Independence Day - and a few thoughts that have nothing to do with kink. Mostly.

I've just finished reading and rereading (and responding to, and getting flamed for) a piece written in the Philadelphia Inquirer about homelessness and the "problem" of the homeless congregating around the convention center that the DNC is about to use.

I don't know why (although I have a few guesses) that this issue has me so pissed, and adamant.   But the comments about drug use, "fake claims" of being veterans, and blaming the homeless for their own situation -

Folks, the reality?    A lot of those "fake claims" of homeless men and women being vets?    They aren't fake.   These are men and women who served us in uniform (and I get tetchy about this, because my family are just about ALL military and LEO) - who are on the streets because the VA is top heavy with middle managers and no longer has the resources to help the veterans they were created to serve.

Let's just say that it took a lot of breaks playing with my son to stay calm in between writings.

Look folks, I carry a badge.   It means something to me.   And I'm so far from a bleeding heart liberal that it can't even be measured.   There are friends in this scene who know this and can happily testify to it - I'm the cranky old dinosaur who snorts at mentions of "forcing people to accept (us)!"

That said - here's my non-conservative thought for the day.

You can't blame an addict for his addiction, and expect change.   You can't lock him up repeatedly, with a department of corrections that cares more (recently anyway) about hugging him and helping his hurt little feelings, and expect that he can come out to get a job and won't go back to dealing and using.   You can't lock a guy with schizophrenia away in a hospital and forget about him to "solve the mental health problem".    And you can't drop a few coins in a homeless vet's hat to make the homeless problem "go away".

The homeless, whether addicts, psych cases, returned and damaged veterans, or victims of the big business mentality - they are human.   They have needs.    And you can't just treat the problem with "give'em a one way bus ticket somewhere else" (someone actually FUCKING suggested that).

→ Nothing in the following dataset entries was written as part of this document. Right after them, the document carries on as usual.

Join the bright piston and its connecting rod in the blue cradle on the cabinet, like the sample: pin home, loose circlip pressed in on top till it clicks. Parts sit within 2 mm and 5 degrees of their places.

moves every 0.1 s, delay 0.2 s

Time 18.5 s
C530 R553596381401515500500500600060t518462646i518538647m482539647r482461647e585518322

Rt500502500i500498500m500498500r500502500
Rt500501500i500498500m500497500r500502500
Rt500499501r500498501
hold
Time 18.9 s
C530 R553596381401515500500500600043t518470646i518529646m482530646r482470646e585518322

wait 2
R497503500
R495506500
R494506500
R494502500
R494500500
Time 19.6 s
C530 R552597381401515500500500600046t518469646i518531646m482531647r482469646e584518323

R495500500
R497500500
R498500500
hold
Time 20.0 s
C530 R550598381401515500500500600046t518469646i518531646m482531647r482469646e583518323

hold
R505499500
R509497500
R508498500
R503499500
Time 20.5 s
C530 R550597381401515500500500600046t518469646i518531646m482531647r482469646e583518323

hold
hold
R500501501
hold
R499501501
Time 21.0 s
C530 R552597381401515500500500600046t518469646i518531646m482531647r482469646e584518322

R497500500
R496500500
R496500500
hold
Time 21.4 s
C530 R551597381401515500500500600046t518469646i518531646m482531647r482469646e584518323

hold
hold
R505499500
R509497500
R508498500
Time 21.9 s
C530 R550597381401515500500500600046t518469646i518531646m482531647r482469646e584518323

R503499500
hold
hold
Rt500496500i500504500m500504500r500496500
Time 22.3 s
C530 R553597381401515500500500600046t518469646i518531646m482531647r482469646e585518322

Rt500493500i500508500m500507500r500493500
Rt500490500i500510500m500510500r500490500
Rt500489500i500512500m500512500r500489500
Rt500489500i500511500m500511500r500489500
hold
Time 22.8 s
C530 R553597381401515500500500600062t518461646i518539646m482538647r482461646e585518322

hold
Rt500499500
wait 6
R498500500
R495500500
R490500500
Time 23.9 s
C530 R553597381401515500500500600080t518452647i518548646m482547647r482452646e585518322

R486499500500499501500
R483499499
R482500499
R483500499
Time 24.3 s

You want to stop the cycle of addiction?   The key word there is interdiction, not incarceration.   Stop the drugs before they get in, and stop the lifestyle that promotes easy earnings by dealing drugs.    Prison is (best used as) a place you send people to get them away from society.   To keep society safer - not to punish the criminal.   Because, folks?   That doesn't work.   Punishing the criminal just makes him (or her) hate you more, and view you as less of a "real person".    Which leads to more crime, because they view you as being a resource to get rich, instead of a victim they're hurting.

You want to help the mental health crisis in the US?    Push for states to re-open and re-staff the state run mental hospitals.   PA shut them all down, and turned those folks out into the streets with "community based treatment programs" - and since then it's been a downward spiral for these traumatized people.

You want to help with the problem of homelessness?    This is Independence Day - and we in Philadelphia are having an actual (and disgustingly disdainful) discussion about the "problem" of homeless people on the streets when the "important people" of the DNC come to town.

What would help?   Permanent structured housing with a vocational program that retrains skills to match the current employment landscape.   Not shame, blame, and having us gear up to shove them in vans and move them to a part of the city where the "important people" don't have to look at them.

You know why Europeans originally came to this country?   Because they were unwelcome in their own.   They were being denied jobs, homes and safety.   They had their homes taken away, their livelihoods ruined, and their families vilified - so they went looking for a new home.

That's right.   Your ancestors, once you strip away the (very real) issues of religious freedom?   They were homeless.

It's Independence Day.   We're celebrating the birth of a nation.

And in Philadelphia - we're doing it by making plans on how to treat our citizens like a less-than-human problem, and shuffle them out of sight.